Litvak rogó: «Hacedlo ahora, agarrad el coche y largaos aprovechando el tránsito más denso, actuad tal como debéis.»

Litvak no estaba aún preparado para lo que realmente hicieron. Un hombre y una mujer entrados en años se encontraban en la parada de taxis y detrás de ellos había una muchacha de modesto aspecto, como una niñera o una acompañante. La chica iba con un vestido de color castaño y un sombrerito, también castaño, con el ala baja. Litvak se fijó en ella, tal como se fijó en muchas otras personas que se hallaban en el mismo lugar, se fijó con su visión adiestrada y clara, a la que la tensión daba aún más claridad. Una linda muchacha que llevaba una pequeña bolsa de viaje. La pareja entrada en años llamó a un taxi, lo cual hicieron los dos a la vez, en tanto que la muchacha se mantenía detrás, cerca de ellos, observando cómo el taxi se acercaba. La pareja entrada en años subió al taxi, y la muchacha les ayudó, entregándoles maletas y paquetes. Se trataba evidentemente de la hija de los otros dos. Litvak volvió a observar el Mercedes, y, a continuación, la motocicleta. Si algún pensamiento dedicó a la muchacha vestida de castaño, este pensamiento le dijo que seguramente había subido en el taxi alquilado por sus padres. Era lo natural. Y no fue hasta el momento en que Litvak prestó atención al fatigado grupo de excursionistas que avanzaban por la acera en dirección a dos autocares que Litvak, con un sobresalto de pura alegría, se dio cuenta de que aquella chica era su chica, nuestra chica, la chica de la motocicleta. Si, la muchacha se había cambiado las ropas muy de prisa en los retretes y había conseguido de esta manera engañar por el momento a Litvak. Y luego se había unido al grupo de excursionistas para cruzar con ellos la plaza. Litvak estaba todavía embargado por la alegría, cuando la muchacha abrió la puerta del automóvil con su propia llave, arrojó dentro la bolsa de viaje, y se aposentó ante el volante en movimientos tan castos que parecía se dispusiera a ir a la iglesia. Así se alejó, mientras la cadena de la llave de contacto todavía lanzaba destellos en la salida del tubo de escape. Este detalle también hizo las delicias de Litvak. ¡Cuán evidente, cuán lógico! Telegramas duplicados, llaves duplicadas: nuestro jefe tiene fe en multiplicar por dos sus oportunidades.

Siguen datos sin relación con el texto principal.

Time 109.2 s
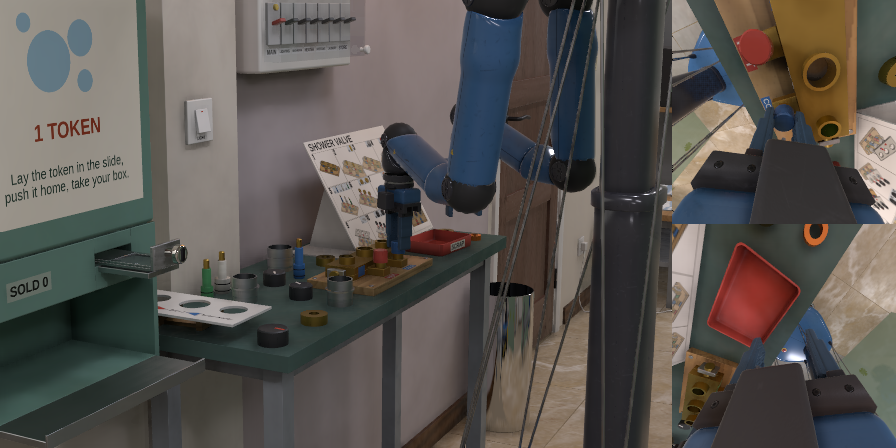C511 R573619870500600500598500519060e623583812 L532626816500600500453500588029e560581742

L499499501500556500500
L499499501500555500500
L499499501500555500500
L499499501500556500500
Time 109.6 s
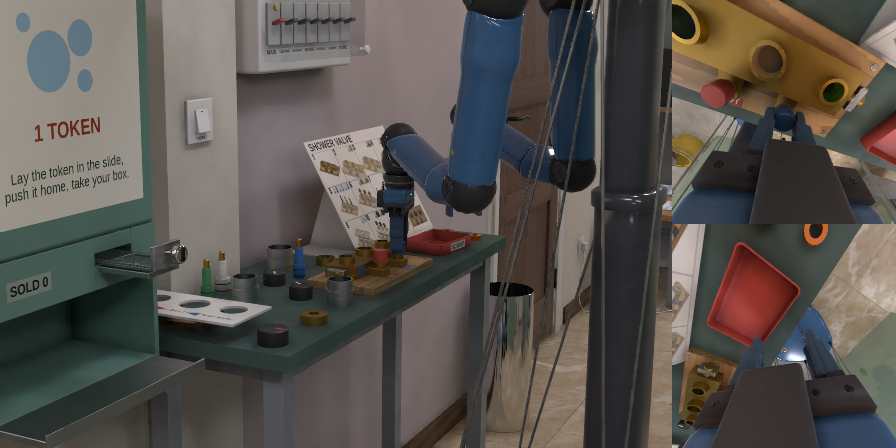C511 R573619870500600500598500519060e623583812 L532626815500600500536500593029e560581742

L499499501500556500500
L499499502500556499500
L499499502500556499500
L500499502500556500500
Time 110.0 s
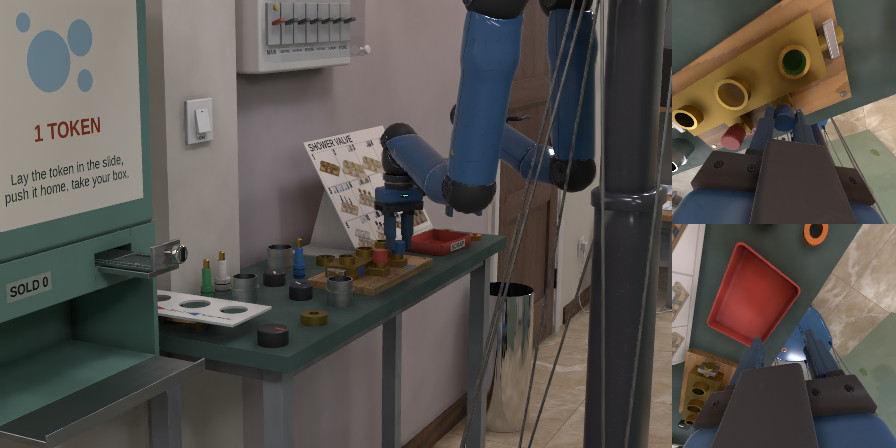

Litvak dio la orden expresada con una sola palabra, y vio como los seguidores se ponían en marcha: las dos muchachas a bordo de un Porsche, Udi en un Opel grande con la bandera de Europa, pegada por el propio Udi en la parte trasera, después el acompañante de Udi, a bordo de una motocicleta menos llamativa que la de Rossino. Desde la ventana, Litvak vio como la plaza se iba vaciando despacio, cual la gente abandona un teatro. Se fueron los automóviles, se fueron las camionetas, se fueron los peatones, las luces se apagaron en los alrededores de la estación, y a los oídos de Litvak llegó el metálico golpe de alguien que cerraba una puerta, por haber llegado ya la noche. Sólo en las dos posadas quedaban restos de vida.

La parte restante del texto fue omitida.